Выбор (СИ) - Гончарова Галина Дмитриевна - Страница 38
- Предыдущая
- 38/91
- Следующая
И как травили ее остальные шесть боярышень, и как не понимала она — за что?
И как плакала потом в своей горнице…
Палаты царские сродни клетке с заморскими зверями тихрами, только покажи слабость — вмиг тебя на когти возьмут, мяукнуть не успеешь. Устя ее тогда всем показала, зато сейчас отыграться собиралась, реванш взять за обиды прошлые. Когда поведут себя боярышни иначе, может, и не станет она когти показывать, да вряд ли.
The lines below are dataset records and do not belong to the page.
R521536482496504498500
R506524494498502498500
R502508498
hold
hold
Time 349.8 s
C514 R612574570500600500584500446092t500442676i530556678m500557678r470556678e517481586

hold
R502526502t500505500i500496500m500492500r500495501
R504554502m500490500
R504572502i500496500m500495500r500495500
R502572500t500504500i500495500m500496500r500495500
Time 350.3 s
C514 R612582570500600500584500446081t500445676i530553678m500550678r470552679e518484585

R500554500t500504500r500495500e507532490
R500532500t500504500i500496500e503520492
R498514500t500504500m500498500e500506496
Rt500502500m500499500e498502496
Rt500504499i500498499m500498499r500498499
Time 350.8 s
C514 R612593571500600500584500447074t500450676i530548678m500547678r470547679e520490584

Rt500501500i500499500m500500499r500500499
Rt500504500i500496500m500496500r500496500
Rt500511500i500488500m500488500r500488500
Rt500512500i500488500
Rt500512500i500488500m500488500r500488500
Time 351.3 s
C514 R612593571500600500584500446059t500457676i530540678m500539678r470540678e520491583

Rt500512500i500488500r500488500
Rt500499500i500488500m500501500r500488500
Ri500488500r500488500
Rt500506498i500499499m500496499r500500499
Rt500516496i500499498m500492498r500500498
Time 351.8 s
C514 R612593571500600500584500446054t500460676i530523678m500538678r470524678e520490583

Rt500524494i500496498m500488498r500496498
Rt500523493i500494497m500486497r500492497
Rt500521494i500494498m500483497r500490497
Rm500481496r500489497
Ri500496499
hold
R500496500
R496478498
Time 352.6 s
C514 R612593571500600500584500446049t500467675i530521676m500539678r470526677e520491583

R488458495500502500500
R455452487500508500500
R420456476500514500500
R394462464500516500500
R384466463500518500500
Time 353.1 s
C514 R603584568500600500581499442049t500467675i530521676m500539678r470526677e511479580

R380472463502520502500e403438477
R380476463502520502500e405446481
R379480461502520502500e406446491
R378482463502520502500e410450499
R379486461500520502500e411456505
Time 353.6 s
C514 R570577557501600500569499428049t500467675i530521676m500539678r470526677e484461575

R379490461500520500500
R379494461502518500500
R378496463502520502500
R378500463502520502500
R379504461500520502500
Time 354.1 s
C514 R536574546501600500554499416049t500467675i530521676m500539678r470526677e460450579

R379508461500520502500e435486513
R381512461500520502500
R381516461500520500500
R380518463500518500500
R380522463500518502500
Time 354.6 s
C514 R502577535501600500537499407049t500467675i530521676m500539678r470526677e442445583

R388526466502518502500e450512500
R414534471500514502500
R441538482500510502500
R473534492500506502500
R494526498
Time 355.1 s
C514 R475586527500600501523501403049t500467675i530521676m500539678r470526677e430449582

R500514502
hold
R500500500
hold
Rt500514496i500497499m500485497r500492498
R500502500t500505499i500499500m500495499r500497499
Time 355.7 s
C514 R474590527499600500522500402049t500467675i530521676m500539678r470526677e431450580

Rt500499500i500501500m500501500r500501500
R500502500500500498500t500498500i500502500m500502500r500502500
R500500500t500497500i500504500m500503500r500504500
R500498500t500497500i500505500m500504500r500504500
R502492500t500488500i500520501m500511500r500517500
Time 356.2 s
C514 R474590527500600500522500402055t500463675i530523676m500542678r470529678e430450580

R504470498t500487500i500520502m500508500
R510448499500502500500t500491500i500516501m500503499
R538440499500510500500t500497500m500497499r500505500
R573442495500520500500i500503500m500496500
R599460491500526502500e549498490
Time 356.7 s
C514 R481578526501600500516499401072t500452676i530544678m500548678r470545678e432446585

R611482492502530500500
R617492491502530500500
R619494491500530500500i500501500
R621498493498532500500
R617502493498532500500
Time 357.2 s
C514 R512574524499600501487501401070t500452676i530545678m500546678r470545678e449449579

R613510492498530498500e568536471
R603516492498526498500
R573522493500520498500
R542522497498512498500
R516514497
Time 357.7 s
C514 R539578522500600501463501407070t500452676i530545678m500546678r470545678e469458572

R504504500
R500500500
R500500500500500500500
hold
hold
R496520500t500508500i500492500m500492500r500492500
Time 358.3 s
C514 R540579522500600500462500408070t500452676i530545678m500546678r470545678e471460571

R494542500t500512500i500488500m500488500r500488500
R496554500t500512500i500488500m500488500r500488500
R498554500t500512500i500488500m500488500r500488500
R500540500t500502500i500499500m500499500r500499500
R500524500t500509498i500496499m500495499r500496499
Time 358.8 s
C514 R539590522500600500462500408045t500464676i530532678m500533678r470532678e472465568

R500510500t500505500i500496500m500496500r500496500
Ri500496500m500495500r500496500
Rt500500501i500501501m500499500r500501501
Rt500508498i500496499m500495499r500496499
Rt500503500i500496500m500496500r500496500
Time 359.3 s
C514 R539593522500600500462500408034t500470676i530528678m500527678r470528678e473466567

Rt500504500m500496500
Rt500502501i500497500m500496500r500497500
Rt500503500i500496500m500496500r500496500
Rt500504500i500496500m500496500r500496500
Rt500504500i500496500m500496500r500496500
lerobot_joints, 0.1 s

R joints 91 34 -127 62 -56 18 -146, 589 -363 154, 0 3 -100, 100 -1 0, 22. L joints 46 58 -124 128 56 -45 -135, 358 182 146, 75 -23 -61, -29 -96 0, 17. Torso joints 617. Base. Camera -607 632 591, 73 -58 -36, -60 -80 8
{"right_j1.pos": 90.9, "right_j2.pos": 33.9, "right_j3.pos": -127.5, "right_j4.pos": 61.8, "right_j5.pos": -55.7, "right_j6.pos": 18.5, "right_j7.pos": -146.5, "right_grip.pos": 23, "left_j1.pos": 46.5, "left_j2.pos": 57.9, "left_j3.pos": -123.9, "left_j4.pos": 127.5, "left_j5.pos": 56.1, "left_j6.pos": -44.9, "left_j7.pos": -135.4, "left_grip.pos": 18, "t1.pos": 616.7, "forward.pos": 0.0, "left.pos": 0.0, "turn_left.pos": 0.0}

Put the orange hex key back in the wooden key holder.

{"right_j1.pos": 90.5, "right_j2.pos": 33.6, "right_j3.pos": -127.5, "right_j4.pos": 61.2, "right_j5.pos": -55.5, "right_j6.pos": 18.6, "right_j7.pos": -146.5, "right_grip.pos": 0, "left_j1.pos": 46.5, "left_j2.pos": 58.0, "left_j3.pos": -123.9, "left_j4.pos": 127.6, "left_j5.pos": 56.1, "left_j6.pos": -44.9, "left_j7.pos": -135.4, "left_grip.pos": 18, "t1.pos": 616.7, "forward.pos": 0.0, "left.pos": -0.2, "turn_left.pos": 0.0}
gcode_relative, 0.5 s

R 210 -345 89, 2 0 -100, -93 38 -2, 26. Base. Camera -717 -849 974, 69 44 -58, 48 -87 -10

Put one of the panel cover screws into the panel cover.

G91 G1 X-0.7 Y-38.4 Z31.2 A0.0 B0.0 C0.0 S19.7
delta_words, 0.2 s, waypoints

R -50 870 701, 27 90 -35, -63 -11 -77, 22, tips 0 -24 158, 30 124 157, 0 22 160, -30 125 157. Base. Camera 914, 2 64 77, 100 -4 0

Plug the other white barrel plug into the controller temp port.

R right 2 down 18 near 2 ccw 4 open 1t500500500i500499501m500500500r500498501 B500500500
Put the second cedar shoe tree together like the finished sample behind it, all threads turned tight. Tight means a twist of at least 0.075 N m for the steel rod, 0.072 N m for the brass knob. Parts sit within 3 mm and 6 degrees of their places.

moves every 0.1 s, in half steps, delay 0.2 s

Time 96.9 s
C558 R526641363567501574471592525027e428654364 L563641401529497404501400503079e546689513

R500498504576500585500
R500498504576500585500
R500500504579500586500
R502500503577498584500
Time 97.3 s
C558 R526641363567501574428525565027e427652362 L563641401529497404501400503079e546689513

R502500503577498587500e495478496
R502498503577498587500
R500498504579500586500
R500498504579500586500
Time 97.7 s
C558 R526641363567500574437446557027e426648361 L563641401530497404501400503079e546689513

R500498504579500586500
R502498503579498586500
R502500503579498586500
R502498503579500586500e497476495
Девичья-то стервозность, она от века не меняется.
Вошла, улыбнулась, поздоровалась.
Хмыкнула про себя… сидят боярышни, набеленные-нарумяненные, ровно куклы какие, все в драгоценностях, все в дорогой парче… и вышивка-то не ладится ни у одной, и пряжа не идет… куда уж тут рукодельничать, когда от вышитой ткани руки не гнутся, рукава летника на пол падают, того и гляди в рукоделии том запутаются…
Жуть жуткая.
— А ты что делать будешь, боярышня?
Степанида Андреевна тут же стоит. Замерла, от колонны и не отличишь, разве что колонну в уборы драгоценные не наряжают. Вот кому и жемчуга можно вплетать, и нити золотые, любой вес кариатида снесет, не задумается.
Устя давно уж решила, чем заниматься будет.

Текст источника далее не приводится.